On two occasions, 2009 and 2013, the Dominican Republic has been named “best golf destination” in the Caribbean and Latin America by IAGTO (International Association of Golf Tour Operators), beating countries such as Brazil, Mexico, Costa Rica and Jamaica.
This is just a sample of the enormous transcendence and relevance that golf is representing in this Caribbean country, where golf courses are multiplying, all of them of high level, and this tourist segment is becoming more and more important every day.
According to a study carried out by IAGTO, golf tourism contributed 200 million dollars to the Caribbean country in 2013 and is expected to reach 300 million dollars between 2015 and 2016, a period in which tourist visits for the purpose of practicing this sport will also increase. Last year, more than 100,000 golf tourists came to the country and this year that figure is expected to exceed 125,000.
The Dominican Republic has some thirty golf courses designed by golf legends and located in the best tourist areas, with 57 of their holes bordering or overlooking the sea.
Golf and beaches, beaches and golf, are a perfect binomial that in this warm American country, combined with other important attractions, acquires a level that borders on the sublime.
Isabel Vásquez, director of the Dominican Republic Tourism Office for Spain and Portugal, is enthusiastic about the high profile of her country’s golf offer and the promising future that lies ahead.
“We have,” he says, “courses of great international prestige, such as Diente de Perro, in La Romana, Punta Espada, in Cap Cana, where the PGA Tour’s Championship Tour has been played, La Cana, which received the award from Golf Digest magazine as the most spectacular and best maintained course in the Caribbean? Hard Rock Golf Club, Corales Golf Course, Barceló Lakes Golf Course… In short, our courses, in addition, have the signature of the most prestigious golf designers and architects: Jack Nicklaus, Gary Player, Tom Fazio, Pete Dye, P.B. Dye or Nick Faldo etc.”.
“Golf,” he continues, “is a growing hobby all over the world, and for us the practice of this sport is intimately linked to tourism. It is a segment to which we attach vital importance because the golf player is an enthusiastic traveler, with high purchasing power, who goes wherever there is a new course, wherever there is a new incentive, wherever a friend tells him there is a challenging course… there he goes. And we can offer all this: novelties, magnificent courses, perfect maintenance and unique enclaves”.
-In the Dominican Republic there are fields in paradisiacal places: Playa Grande, La Romana, Samaná, Puerto Plata, Cap Cana…
-We have always tried to integrate golf in our country with nature and the tourism industry that welcomes it, in large hotel resorts or real estate.
We take great care to preserve the environment and the natural surroundings. We are in a privileged area of the world, about 350 kilometers south of the Tropic of Cancer, where the average annual temperature is 26 or 27 degrees Celsius, where it rains but soon it rains, the sun comes out and nature seems to revive every day.

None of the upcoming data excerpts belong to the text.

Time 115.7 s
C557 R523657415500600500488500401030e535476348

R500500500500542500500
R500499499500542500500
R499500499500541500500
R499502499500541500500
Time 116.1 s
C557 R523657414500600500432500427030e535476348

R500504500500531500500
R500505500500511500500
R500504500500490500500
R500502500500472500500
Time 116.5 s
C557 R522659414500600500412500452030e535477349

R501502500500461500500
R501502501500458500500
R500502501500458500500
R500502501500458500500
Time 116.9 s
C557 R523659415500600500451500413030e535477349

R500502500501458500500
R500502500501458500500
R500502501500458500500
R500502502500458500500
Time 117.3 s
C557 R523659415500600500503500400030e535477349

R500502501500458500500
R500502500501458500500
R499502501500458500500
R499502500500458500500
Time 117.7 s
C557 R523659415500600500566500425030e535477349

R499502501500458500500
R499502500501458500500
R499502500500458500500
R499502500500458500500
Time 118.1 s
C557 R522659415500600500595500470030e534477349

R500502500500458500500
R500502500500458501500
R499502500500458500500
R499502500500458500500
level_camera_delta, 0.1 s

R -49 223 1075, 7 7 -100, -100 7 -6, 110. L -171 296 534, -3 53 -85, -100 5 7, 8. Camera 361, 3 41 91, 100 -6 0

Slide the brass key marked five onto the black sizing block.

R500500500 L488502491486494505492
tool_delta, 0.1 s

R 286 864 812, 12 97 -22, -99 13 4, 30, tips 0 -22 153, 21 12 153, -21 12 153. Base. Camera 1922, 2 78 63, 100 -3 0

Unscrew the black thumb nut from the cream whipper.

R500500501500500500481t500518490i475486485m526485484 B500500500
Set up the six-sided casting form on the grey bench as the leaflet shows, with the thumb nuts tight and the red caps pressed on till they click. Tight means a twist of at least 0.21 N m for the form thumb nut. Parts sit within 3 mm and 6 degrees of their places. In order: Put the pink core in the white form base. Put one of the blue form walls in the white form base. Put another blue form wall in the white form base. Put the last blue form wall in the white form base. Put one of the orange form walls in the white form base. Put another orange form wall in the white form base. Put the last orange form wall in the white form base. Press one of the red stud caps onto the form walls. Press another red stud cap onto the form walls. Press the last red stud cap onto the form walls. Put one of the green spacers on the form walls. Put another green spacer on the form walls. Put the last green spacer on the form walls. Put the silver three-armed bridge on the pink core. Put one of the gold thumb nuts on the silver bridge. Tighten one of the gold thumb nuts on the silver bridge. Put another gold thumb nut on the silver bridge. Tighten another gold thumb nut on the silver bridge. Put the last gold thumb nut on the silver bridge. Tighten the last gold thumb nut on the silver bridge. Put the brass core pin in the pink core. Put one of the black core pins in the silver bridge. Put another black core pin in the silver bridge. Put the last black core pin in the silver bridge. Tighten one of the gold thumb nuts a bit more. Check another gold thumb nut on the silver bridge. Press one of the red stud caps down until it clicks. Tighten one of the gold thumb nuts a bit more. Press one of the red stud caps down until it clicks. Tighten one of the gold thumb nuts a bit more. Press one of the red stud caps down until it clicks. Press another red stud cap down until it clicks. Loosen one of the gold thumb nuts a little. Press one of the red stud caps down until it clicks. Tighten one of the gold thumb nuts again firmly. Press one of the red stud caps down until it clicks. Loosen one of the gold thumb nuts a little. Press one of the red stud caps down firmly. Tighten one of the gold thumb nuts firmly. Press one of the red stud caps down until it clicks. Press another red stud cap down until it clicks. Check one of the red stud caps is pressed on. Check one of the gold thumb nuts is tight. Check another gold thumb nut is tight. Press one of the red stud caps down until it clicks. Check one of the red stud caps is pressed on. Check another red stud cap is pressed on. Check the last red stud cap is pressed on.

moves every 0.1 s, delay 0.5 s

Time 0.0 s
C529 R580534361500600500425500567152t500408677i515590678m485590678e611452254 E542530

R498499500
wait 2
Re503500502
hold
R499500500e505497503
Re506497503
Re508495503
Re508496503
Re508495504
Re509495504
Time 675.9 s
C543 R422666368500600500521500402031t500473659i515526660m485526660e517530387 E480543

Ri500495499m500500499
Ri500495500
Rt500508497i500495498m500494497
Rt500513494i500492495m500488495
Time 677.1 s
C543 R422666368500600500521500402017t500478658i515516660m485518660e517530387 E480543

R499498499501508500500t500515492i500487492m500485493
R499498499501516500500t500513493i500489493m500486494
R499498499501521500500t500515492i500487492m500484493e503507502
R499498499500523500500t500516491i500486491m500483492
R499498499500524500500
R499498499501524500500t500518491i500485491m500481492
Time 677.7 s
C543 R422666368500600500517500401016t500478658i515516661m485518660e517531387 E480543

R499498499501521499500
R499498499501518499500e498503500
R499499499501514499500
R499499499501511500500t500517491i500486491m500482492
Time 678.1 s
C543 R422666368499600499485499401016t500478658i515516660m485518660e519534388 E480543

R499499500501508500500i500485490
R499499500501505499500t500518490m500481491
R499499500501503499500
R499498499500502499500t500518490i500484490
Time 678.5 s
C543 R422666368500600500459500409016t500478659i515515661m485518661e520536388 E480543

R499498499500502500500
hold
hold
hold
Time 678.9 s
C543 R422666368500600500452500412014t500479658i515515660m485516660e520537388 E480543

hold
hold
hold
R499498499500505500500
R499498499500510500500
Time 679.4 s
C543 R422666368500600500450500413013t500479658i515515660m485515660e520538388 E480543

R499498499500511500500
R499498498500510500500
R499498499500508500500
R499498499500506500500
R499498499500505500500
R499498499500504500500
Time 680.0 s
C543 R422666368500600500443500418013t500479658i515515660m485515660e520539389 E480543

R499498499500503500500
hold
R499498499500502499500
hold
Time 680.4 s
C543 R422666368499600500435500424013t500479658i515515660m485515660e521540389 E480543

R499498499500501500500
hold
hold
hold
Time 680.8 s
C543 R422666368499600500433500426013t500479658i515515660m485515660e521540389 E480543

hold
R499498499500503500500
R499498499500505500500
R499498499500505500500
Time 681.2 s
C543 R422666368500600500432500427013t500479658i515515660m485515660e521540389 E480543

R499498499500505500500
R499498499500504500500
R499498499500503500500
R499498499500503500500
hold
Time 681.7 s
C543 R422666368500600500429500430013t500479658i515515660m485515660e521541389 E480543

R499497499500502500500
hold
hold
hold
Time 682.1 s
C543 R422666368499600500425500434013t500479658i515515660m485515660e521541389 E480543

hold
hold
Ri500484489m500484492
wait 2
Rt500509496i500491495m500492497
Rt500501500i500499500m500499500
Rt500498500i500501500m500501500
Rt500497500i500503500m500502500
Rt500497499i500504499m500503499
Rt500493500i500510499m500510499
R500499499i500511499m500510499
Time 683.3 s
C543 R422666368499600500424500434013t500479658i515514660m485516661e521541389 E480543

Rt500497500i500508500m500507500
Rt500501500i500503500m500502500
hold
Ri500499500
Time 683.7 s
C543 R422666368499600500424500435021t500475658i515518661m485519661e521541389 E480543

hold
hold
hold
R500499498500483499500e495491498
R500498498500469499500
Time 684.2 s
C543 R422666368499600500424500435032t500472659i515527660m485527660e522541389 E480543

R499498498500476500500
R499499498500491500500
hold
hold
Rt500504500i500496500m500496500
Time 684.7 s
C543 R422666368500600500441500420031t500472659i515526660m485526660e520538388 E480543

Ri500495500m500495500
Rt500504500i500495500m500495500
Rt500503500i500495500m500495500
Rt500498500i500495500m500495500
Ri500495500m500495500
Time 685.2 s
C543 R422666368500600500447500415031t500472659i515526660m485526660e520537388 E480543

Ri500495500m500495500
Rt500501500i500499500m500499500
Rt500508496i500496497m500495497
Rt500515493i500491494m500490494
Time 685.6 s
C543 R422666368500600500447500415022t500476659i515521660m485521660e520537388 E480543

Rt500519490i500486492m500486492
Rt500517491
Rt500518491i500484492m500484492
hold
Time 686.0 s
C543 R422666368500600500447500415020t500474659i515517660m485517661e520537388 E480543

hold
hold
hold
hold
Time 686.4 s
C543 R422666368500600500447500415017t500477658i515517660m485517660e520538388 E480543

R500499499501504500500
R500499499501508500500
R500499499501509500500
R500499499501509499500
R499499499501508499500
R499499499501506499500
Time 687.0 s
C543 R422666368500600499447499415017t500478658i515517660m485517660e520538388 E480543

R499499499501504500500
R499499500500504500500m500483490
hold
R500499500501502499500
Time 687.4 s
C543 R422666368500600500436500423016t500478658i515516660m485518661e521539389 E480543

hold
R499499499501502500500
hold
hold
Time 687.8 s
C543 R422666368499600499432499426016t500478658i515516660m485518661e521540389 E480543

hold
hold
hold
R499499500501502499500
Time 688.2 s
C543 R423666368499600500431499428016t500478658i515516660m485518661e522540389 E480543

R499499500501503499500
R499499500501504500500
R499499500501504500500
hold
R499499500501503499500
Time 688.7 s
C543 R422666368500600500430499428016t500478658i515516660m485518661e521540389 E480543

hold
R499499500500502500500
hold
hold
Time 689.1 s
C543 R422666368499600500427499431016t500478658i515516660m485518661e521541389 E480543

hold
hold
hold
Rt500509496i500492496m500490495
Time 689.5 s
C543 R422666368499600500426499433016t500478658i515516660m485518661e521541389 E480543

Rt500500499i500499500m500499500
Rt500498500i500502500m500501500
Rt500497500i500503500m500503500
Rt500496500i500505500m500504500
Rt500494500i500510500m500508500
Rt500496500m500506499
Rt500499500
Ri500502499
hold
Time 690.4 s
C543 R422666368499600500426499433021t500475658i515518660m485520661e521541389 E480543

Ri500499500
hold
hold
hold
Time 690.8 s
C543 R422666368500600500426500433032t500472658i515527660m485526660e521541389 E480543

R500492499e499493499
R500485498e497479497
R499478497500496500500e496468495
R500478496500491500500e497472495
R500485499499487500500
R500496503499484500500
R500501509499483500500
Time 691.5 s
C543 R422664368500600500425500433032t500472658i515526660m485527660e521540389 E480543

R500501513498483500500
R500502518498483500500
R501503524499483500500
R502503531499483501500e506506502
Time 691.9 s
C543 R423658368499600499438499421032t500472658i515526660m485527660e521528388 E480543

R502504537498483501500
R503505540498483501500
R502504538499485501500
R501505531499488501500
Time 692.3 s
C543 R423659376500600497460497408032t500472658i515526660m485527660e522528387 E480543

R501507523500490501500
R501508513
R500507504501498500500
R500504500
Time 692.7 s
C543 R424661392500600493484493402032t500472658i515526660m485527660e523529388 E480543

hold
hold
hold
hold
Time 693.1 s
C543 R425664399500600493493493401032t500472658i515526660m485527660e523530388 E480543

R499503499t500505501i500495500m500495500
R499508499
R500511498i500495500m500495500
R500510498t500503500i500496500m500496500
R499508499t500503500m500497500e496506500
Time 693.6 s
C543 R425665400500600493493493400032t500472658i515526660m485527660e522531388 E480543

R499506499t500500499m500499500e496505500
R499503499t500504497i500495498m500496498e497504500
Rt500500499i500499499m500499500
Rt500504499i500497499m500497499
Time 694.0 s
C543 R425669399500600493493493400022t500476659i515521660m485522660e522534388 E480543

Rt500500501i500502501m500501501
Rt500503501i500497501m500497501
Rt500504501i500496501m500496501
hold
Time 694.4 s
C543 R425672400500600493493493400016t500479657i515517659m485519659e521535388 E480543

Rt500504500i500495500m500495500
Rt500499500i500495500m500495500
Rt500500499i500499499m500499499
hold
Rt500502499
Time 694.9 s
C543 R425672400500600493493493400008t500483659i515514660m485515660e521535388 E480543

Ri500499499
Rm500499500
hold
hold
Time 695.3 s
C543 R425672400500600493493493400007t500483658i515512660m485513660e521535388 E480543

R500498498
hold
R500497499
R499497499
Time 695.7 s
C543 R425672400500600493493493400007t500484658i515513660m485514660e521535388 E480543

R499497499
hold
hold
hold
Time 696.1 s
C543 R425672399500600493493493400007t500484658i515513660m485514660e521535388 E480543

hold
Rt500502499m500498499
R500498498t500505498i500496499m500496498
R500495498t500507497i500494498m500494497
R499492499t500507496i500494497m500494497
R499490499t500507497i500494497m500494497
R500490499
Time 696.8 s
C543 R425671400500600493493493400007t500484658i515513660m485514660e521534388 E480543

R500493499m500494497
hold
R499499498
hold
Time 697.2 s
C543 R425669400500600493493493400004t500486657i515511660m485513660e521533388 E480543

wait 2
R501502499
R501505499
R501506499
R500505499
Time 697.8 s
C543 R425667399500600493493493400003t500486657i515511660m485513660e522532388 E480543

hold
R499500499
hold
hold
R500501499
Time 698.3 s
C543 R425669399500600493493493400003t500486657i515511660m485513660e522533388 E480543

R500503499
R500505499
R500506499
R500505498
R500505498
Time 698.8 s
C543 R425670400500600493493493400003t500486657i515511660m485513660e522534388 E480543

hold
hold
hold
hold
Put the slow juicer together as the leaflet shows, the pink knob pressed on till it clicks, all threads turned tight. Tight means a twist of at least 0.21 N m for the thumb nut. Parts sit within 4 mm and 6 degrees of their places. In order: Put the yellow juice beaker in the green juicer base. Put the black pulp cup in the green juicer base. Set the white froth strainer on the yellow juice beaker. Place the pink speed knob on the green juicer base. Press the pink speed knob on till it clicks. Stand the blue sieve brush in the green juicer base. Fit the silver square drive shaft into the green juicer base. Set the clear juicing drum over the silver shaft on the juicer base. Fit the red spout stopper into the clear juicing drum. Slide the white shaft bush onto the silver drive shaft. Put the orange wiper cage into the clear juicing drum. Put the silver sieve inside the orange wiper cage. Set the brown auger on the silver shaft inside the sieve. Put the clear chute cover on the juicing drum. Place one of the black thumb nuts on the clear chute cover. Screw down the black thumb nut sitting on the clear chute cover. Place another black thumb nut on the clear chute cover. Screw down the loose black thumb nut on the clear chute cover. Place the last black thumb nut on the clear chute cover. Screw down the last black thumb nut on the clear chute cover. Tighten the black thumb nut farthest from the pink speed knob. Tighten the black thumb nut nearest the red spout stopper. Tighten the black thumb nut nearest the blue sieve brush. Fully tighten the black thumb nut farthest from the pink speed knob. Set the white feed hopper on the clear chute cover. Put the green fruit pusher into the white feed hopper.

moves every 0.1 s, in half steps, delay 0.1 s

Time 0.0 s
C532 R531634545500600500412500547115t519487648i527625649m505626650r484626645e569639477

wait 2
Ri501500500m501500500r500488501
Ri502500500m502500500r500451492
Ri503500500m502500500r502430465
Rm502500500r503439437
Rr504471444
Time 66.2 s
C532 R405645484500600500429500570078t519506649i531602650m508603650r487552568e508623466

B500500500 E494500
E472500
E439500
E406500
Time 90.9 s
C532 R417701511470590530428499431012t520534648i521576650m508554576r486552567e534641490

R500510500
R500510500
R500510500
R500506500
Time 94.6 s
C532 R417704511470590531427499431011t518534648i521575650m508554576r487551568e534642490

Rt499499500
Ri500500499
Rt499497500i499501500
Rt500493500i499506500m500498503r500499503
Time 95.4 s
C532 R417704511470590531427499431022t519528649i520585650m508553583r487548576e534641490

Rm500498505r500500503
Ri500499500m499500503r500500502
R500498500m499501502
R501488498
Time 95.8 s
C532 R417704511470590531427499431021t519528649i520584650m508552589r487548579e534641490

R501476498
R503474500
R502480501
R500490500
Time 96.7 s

That’s why our fields are always very green and in unique locations. You can find courses by the sea as well as a little inland or in large gorges such as Altos del Chavón, located on the huge cliffs formed by this river, where Francis Ford Coppola filmed much of his movie Apocalypse Now.
-The good thing about golf in the Dominican Republic is that you can play 365 days a year?
-You can play all year round, and the days start very early. Watching the sunrise on a golf course in the Republic is an incredible spectacle, especially if you are by the sea. The truth is that our courses invite you to play. They are paradisiacal places that provoke you, that envelop you? A luxury for all the senses in a special atmosphere.